We can't crowdsource the right to free speech

The BBFC's plan to put content flags on online video could work – but crowd-sourcing censorship isn't the right way to do it.

The debate over protecting children from unsuitable web content has given rise to a novel proposal for content to be rated by users, with the resulting votes going to determine the suitability of the content. Plans are reported to be underway for a traffic light age rating system for user generated videos, on which the British Board of Film Classification and its Dutch equivalent are working with service providers and government. How this will work in practice has not yet been announced but dangers for freedom of expression lurk in relying too heavily on the wisdom of the crowd.

The timing suggests that the idea may be related to the Prime Minster's proposal that households should be able to control their access to adult content online by switching on a simple filter. One of the criticisms levelled at filtering is that to be effective it will have to be a relatively blunt instrument and block both the inoffensive and the inappropriate, with a potential impact on freedom of expression. Crowd-sourced age rating of content is at first sight both appealingly simple and potentially better, allowing greater discernment between content which really is adult and that which a machine might consider so. Red, amber and green ratings will reportedly be arrived at through a combination of the rating applied by the work's contributor and how the audience reacts.

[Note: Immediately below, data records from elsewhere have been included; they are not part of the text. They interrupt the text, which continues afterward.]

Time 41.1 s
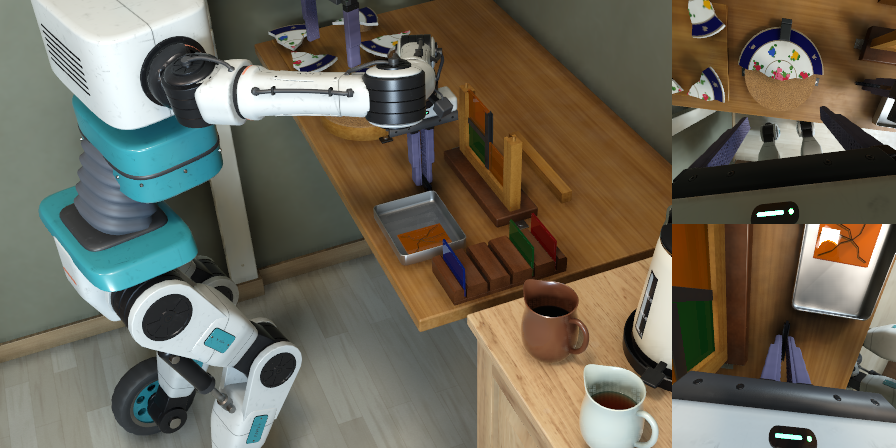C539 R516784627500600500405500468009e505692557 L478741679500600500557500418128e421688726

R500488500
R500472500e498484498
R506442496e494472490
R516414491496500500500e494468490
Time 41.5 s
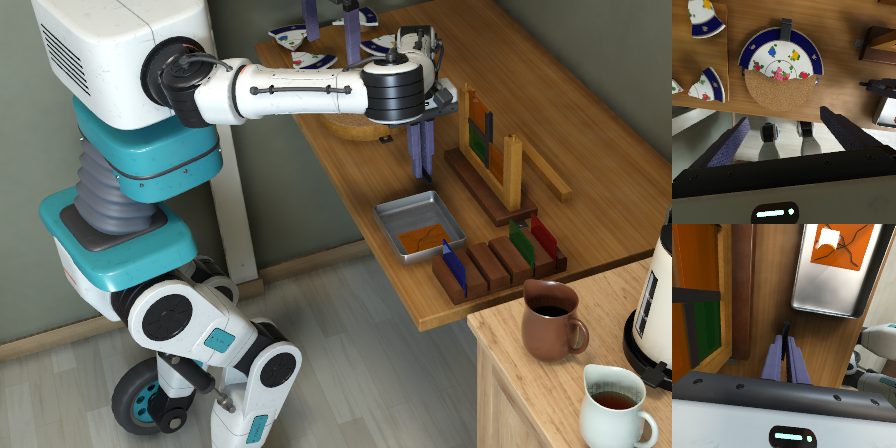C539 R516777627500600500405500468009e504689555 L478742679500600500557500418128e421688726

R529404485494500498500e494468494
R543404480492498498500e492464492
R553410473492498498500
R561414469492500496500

The web inevitably makes available some content which is unsuitable or inappropriate for children to access. Some of this will be illegal, but much more will not, or may be suitable say for over 13s or over 16s only. A traffic light system may therefore struggle to distinguish between these and runs the risk of imposing the strictest warning on masses of content by default.

A greater concern however, is how the new system will guard against becoming a tool to enable prejudices of one kind or another to be played out. The system can only operate if it is the crowd's decision which counts - the reason this is even being considered is because there is too much content for a regulator or platform to consider. Relying on the crowd assumes that a collective consciousness emerges from the great mass of web users and their shared values, rather than a set of subjective reactions. This is a dangerous assumption. As a recent MIT study reported in Science suggests, the "wisdom" of the crowd may be a myth, its mentality more akin to that of a mob or herd. 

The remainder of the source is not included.